Text by David Chandler
‘Flash photography can create its own darkness. Black edges and margins tend to forma a border around its pictures, void like recesses of seemingly infinite space and depth rom which subjects are called in for questioning- for one shrill moment- before dissolving again back in to obscurity. In these terms flash offers us a visual metaphor for the way in which the city and specifically London, has been perceived and mythologised in C19th and C20th culture. A place whose overwhelming size and myriad complexities are often presented as an image of unfathomable darkness, one that can be penetrated only by the bright light of a detective who submits its details to a harsh and unremitting scrutiny.
On his arrival in London from the Midlands in 1990, David Moore was drawn to this strategy to negotiating the city. This was the fag end of the eighties, Thatcher’s decade, with the city reformed into a patchwork of baroque opulence and the abject.
Partly through a morbid fascination and partly through sound professional nous, Moore was attracted to one durable enclave in this unstable world. A dimly lit scene of private views, book launches and business parties: one of those closed social alliances, self protecting and exclusive, through which the city can reveal itself. Posing as a society photographer- an outsider on the inside, in neither public or private space- he began tentatively to record these events, uncertain as to where his project might lead. The Velvet Arena is the condensed result of over three years work, in which Moore’s attention became increasingly pared down and focused. In this final series of photographs, he presents himself, – with all the ambiguity of his initial attraction intact-as an estranged artist looking for clues. Light has revealed to him, in intense fragments, an environment of its own language of gesture and code of reference – its own secret mysteries. These are intimate social spaces where deals are struck and confidences are broken, plush units of power and influence sequestered away from the unimaginable reaches of the city. Here, in these warm rooms and galleries, a trade in discreet insults can flourish. This is serious business, careers are at stake, yet rarely are voices raised. Rather, communication is enacted through the elaborate movements of a heavily ritualised game.
Moore’s picture’s dwell on the qualities of skin, especially in relation to the texture of clothes. Skin is translucent when it catches the light and here its veined and creased flesh tones ;loom out of darkness as if for medical inspection.

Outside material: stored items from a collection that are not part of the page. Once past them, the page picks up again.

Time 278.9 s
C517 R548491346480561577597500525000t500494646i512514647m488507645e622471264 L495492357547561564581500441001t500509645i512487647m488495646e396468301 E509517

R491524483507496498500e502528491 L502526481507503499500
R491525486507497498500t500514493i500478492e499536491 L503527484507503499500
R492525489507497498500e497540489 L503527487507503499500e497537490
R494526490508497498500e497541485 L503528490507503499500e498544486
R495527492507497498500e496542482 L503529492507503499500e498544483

Hands are particularly disembodied in this respect and are a leitmotif of Moore’s series. They are important signs of the sensual, of touch, of affection, collusion and betrayal. In one picture a hand is clasped around the back of a brown leather jacket. The way it is lodged there , spotted by Moore’s flash gently pulling down the folds of leather, hints at a clinging tension,while the worn patch on the jacket around it suggest that this is after all, a gesture of habit. In another similiarly minimal picture a male hand rests idly alongside the bulk of a suited figure. Again flesh is palpable and we sense a latent power- dormant but threatening- in the lay of the hand, the cut of the cloth.’
The Velvet Arena was my first solo exhibition, at The Photographers’ Gallery, London in November 1994.